Enhanced calpain activity, regulated by CAPNS1, significantly contributes to platelet hyperreactivity under hypoxic environment.

In the brain, while μ-calpain is mainly located in the cell body and dendrites of neurons and to a lesser extent in axons and glial cells, m-calpain is found in glia and a small number in axons. Calpain is also involved in skeletal muscle protein breakdown due to exercise and altered nutritional states.

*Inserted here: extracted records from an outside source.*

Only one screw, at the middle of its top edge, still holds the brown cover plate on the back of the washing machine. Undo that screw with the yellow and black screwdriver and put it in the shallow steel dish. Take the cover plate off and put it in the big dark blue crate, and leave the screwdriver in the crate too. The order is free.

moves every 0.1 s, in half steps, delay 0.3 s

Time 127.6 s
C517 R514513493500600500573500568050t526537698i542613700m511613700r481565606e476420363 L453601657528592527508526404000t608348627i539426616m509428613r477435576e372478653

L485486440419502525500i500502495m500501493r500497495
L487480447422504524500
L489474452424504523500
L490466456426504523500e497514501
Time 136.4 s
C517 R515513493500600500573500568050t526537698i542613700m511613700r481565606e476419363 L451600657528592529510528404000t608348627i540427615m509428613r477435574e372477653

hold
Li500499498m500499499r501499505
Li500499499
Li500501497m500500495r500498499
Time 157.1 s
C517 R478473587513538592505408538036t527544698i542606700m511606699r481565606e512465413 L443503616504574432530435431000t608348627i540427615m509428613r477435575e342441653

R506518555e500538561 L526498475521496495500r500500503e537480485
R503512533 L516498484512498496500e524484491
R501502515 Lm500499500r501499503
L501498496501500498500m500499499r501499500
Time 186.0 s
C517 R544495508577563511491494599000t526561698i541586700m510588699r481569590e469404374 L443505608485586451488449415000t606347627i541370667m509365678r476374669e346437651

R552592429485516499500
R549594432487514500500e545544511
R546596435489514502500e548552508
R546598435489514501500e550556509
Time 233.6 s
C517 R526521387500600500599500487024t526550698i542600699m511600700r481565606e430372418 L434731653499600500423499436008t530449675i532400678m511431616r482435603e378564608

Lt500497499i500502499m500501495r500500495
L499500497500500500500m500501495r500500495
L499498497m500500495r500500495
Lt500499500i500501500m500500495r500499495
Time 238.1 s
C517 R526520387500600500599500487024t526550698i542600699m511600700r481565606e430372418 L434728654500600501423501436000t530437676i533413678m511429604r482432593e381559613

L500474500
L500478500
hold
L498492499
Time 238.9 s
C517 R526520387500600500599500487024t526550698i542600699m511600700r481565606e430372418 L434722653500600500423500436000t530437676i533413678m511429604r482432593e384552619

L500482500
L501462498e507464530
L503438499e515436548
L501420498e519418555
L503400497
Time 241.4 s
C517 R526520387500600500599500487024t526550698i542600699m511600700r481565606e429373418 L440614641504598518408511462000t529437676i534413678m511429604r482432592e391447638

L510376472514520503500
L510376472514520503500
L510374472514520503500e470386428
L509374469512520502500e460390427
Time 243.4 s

== Clinical significance ==

=== Pathology ===
The structural and functional diversity of calpains in the cell is reflected in their involvement in the pathogenesis of a wide range of disorders. At least two well known genetic disorders and one form of cancer have been linked to tissue-specific calpains. When defective, the mammalian calpain 3 (also known as p94) is the gene product responsible for limb-girdle muscular dystrophy type 2A, calpain 10 has been identified as a susceptibility gene for type II diabetes mellitus, and calpain 9 has been identified as a tumour suppressor for gastric cancer. Moreover, the hyperactivation of calpains is implicated in a number of pathologies associated with altered calcium homeostasis such as Alzheimer's disease, and cataract formation, as well as secondary degeneration resulting from acute cellular stress following myocardial ischemia, cerebral (neuronal) ischemia, traumatic brain injury and spinal cord injury. Excessive amounts of calpain can be activated due to Ca^{2+} influx after cerebrovascular accident (during the ischemic cascade) or some types of traumatic brain injury such as diffuse axonal injury. Increase in concentration of calcium in the cell results in calpain activation, which leads to unregulated proteolysis of both target and non-target proteins and consequent irreversible tissue damage. Excessively active calpain breaks down molecules in the cytoskeleton such as spectrin, microtubule subunits, microtubule-associated proteins, and neurofilaments. It may also damage ion channels, other enzymes, cell adhesion molecules, and cell surface receptors. This can lead to degradation of the cytoskeleton and plasma membrane. Calpain may also break down sodium channels that have been damaged due to axonal stretch injury, leading to an influx of sodium into the cell. This, in turn, leads to the neuron's depolarization and the influx of more Ca^{2+}. A significant consequence of calpain activation is the development of cardiac contractile dysfunction that follows ischemic insult to the heart. Upon reperfusion of the ischemic myocardium, there is development of calcium overload or excess in the heart cell (cardiomyocytes). This increase in calcium leads to activation of calpain.
Recently calpain has been implicated in promoting high altitude induced venous thrombosis by mediating platelet hyperactivation.

=== Therapeutic inhibitors ===
The exogenous regulation of calpain activity is therefore of interest for the development of therapeutics in a wide array of pathological states. As a few of the many examples supporting the therapeutic potential of calpain inhibition in ischemia, calpain inhibitor AK275 protected against focal ischemic brain damage in rats when administered after ischemia, and MDL28170 significantly reduced the size of damaged infarct tissue in a rat focal ischemia model. Also, calpain inhibitors are known to have neuroprotective effects: PD150606, SJA6017, ABT-705253, and SNJ-1945.

Calpain may be released in the brain for up to a month after a head injury, and may be responsible for a shrinkage of the brain sometimes found after such injuries. However, calpain may also be involved in a "resculpting" process that helps repair damage after injury.